Fitch Affirms Georgia's JSC Partnership Fund at 'BB-'; Outlook Stable

Fitch Affirms Georgia's JSC Partnership Fund at 'BB-'; Outlook Stable

Fitch Affirms Georgia's JSC Partnership Fund at 'BB-'; Outlook Stable

The FINANCIAL -- Fitch Ratings has affirmed Georgia's JSC Partnership Fund's (PF) Long-Term Foreign- and Local-Currency Issuer Default Ratings (IDR) at 'BB-' with Stable Outlooks. The agency has also affirmed the company's Short-Term Local-Currency IDR at 'B'. 

"PF's ratings are equalised with those of Georgia (BB-/Stable/B), which reflects the Fund's legal status, tight control by the government and 100% state ownership and its important role in the government's economic policy. Fitch uses its public-sector entities rating criteria in its analysis of PF and views it as being credit-linked to the sovereign. We view the Georgian government's ability and intent to support the fund's potential issued or guaranteed debt as a key factor in determining rating equalisation with the sovereign," Fitch Ratings reported.


The affirmation reflects PF's unchanged special legal status as an extension of the government in managing its strategic assets and acting as a development arm and quasi-budget vehicle of the government. Fitch views Georgia's willingness to support PF as largely unchanged, as the fund remains important state agent in implementing its development agenda.

Legal Status Assessed as Stronger 

PF is 100% owned by the state and operates under its own act - Georgia's law on JSC Partnership Fund, highlighting its unique nature and special status. Its mandate is to promote private equity investments in Georgia and oversee key national infrastructure corporations. The state endowed PF with 100% stakes in Georgian Railway (GR, B+/Stable), JSC Georgian Oil and Gas Corporation (GOGC, BB-/Stable), JSC Georgian State Electrosystem, and JSC Electricity System Commercial Operator. 

Strategic Importance Assessed as Stronger 

Fitch views the fund as an entity of strategic importance. Georgia's government uses PF as a financing vehicle to promote investments stimulating growth of the national economy. The fund's aim is to develop private equity investments in wide range of economic projects generating positive economic returns, a market which is currently undeveloped in Georgia. Along with private funding PF co-invests in agriculture, manufacturing, real estate and energy. 

While the Georgian government remains committed to its economic development agenda, we believe the fund's strategic role in facilitating investments in the backbone sectors of national economy, particularly in the energy sector and infrastructure development, will not change. 

Control Assessed as Stronger

Fitch views the government's control and oversight over PF's operations as strong. The fund's supervisory board is chaired by the Georgian prime minister and composed of leading cabinet members and independent directors from the private sector. The state mandates PF's key policies on debt, dividends and investments, appoints its audit committee and external auditor, monitors and controls the use of government funds and property allocated to the entity.

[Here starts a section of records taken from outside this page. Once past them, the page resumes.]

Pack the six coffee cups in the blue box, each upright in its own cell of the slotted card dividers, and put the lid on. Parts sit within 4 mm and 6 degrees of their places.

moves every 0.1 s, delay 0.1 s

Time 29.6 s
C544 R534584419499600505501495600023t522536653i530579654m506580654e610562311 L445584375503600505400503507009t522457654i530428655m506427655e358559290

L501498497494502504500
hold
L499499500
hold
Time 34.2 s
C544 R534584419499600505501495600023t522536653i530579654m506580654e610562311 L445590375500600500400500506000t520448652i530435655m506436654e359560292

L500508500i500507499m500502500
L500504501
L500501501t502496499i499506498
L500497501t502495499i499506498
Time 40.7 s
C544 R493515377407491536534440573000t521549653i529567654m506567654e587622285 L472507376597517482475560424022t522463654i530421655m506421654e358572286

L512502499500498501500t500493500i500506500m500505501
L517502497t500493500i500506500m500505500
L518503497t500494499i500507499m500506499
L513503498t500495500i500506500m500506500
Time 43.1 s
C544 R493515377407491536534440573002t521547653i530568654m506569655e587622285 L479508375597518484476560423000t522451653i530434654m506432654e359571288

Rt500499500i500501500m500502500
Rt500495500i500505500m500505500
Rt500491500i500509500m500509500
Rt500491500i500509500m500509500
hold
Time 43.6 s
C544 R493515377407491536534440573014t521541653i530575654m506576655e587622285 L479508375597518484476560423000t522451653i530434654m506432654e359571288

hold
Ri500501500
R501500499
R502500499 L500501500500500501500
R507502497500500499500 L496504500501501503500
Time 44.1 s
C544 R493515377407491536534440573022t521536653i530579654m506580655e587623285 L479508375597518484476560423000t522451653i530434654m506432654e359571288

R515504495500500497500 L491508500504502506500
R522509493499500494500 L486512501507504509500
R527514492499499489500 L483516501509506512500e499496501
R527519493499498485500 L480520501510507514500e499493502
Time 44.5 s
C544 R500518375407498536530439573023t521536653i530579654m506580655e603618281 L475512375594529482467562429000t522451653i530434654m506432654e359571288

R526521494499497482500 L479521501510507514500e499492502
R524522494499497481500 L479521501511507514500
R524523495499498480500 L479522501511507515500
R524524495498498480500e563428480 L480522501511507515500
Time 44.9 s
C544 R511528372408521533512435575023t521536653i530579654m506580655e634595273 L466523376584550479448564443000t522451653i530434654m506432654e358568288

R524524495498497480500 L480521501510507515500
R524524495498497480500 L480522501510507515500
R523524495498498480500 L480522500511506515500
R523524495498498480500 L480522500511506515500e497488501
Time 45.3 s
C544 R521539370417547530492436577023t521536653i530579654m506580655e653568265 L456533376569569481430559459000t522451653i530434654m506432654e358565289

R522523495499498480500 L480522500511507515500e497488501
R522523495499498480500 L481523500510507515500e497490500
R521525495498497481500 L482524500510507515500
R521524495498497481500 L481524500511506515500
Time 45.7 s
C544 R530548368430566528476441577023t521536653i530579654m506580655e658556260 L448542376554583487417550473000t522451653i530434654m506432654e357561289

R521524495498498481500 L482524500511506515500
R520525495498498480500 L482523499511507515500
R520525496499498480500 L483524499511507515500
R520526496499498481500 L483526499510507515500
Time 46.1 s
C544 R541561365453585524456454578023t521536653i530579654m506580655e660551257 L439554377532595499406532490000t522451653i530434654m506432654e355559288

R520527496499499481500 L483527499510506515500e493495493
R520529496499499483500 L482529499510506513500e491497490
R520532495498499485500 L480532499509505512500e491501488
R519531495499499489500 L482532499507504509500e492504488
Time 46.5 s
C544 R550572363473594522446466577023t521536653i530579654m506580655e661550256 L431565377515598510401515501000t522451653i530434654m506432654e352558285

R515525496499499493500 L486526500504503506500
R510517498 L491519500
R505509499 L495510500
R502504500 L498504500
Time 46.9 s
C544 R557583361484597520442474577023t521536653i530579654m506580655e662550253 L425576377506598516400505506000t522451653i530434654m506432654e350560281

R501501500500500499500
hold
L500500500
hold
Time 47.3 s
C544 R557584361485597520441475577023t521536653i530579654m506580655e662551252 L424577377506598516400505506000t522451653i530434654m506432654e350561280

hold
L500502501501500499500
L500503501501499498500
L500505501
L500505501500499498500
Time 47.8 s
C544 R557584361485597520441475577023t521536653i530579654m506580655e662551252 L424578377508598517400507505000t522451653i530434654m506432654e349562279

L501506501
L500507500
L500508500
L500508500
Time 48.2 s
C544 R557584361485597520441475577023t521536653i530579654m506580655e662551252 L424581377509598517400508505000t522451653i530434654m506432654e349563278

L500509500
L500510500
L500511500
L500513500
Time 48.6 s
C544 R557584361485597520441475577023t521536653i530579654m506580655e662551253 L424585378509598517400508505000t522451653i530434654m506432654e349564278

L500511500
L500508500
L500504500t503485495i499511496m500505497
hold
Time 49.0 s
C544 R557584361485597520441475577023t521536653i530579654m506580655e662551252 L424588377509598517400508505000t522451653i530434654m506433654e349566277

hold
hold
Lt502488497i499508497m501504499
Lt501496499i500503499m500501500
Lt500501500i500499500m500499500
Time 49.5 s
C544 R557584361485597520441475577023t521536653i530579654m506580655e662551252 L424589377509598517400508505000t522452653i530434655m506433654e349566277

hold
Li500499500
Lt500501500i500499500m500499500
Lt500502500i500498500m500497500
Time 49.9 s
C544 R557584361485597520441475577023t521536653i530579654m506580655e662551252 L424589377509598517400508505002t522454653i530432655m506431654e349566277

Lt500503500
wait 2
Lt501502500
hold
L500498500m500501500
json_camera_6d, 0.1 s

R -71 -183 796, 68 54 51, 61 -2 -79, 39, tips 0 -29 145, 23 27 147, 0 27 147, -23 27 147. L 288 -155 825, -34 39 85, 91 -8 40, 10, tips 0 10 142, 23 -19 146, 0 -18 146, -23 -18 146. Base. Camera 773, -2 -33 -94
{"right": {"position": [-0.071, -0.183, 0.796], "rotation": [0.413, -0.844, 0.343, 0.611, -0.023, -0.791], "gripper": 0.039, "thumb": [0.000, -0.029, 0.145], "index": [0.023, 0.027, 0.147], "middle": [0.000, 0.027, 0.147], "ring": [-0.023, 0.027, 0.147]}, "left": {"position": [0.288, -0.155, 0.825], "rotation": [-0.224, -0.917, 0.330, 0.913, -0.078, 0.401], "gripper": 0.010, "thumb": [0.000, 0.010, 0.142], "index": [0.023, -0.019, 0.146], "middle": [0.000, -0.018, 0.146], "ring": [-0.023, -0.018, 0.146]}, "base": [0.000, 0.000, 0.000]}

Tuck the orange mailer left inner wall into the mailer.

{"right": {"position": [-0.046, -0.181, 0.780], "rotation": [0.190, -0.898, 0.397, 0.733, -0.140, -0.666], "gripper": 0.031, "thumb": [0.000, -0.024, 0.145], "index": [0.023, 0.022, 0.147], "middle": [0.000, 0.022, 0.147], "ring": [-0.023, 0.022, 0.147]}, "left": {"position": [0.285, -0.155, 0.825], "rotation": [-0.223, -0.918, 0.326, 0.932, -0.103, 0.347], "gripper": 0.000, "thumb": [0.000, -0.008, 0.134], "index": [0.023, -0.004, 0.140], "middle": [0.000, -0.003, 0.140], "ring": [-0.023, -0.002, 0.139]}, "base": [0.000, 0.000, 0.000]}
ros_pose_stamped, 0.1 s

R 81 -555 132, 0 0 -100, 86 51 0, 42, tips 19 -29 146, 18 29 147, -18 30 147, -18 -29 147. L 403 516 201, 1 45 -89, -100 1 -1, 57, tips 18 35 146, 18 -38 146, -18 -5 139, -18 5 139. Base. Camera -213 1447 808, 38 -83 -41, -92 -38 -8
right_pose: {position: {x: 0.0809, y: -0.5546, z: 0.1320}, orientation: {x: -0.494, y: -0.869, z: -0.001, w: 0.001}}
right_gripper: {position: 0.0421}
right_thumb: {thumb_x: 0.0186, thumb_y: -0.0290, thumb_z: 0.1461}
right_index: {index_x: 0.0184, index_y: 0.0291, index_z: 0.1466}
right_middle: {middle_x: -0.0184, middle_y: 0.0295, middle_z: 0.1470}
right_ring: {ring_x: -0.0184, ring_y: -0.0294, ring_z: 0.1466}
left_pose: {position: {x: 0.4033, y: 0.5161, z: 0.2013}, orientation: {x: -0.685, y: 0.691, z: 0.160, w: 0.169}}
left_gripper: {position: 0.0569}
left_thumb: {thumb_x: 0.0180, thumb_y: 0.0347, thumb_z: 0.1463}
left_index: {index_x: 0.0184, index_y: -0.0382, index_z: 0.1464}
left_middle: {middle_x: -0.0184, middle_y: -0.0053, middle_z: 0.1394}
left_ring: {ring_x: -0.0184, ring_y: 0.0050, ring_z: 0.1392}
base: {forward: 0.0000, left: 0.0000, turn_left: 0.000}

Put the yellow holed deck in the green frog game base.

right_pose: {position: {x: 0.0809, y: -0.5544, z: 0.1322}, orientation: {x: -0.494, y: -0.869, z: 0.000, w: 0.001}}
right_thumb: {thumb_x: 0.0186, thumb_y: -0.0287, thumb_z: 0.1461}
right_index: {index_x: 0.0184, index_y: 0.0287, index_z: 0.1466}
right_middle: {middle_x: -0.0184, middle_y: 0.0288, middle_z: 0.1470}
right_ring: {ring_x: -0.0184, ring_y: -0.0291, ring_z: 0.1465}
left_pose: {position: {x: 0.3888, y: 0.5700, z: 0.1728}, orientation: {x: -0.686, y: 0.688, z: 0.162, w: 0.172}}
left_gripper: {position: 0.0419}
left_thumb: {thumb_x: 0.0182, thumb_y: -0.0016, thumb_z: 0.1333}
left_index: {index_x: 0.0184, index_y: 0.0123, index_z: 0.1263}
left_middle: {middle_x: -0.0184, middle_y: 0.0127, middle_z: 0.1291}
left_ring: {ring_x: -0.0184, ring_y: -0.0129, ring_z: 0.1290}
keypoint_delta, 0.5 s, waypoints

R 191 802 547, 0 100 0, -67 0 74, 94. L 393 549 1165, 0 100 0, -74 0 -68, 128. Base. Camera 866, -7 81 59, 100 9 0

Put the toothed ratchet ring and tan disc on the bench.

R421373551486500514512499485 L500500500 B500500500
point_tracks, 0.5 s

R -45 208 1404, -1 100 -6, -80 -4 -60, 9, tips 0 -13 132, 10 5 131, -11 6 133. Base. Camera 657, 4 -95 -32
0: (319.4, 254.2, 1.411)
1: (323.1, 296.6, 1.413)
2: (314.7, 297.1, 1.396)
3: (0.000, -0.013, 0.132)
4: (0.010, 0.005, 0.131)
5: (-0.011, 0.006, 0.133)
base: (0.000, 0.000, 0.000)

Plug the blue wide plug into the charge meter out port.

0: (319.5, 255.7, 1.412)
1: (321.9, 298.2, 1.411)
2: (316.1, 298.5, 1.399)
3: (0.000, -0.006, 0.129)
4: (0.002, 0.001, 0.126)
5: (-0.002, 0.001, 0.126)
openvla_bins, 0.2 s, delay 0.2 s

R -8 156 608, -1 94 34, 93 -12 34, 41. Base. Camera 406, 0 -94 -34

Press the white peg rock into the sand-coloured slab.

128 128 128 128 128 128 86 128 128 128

Integration Assessed as Stronger 

"In Fitch's view, PF is deeply integrated with the national budgetary system as it holds stakes in the largest national corporations in Georgia, and plays the role of the government's quasi-budget agent. We treat recent state contributions to the fund in the form of pipe-lines, land plots and other property along with unchanged finding model via dividends from its portfolio companies as a rating support factor and evidence of financial integration with the sovereign," Fitch Ratings said.

Debt and Liquidity

The bulk of PF's debt stock comprises a USD150 million bank loan from Credit Suisse, maturing in 2020. In September 2017 the fund should make about USD31 million interest and principal amortisation payment. To meet this obligation the fund already accumulated USD32.3 million at the special reserve account as of 1 September. 

In 2018-2020 PF will experience repayment peak with debt servicing increasing to around USD50 million annually. This will require higher dividend inflow (averaged about USD20 million in 2015-2017), which may be difficult to achieve taking into account the slow recovery of PF subsidiaries' profitability. This is mitigated by a strong cash position (USD104 million as of end-2016). PF could also occasionally borrow from its key subsidiaries (GR and GOGC).


Sovereign-Linked Ratings: Any positive rating action on Georgia, coupled with continued support from the state, would be rating positive, as PF is credit linked to the sovereign. 

Weaker links with the state would be rating negative, a downgrade of Georgia would also be negative.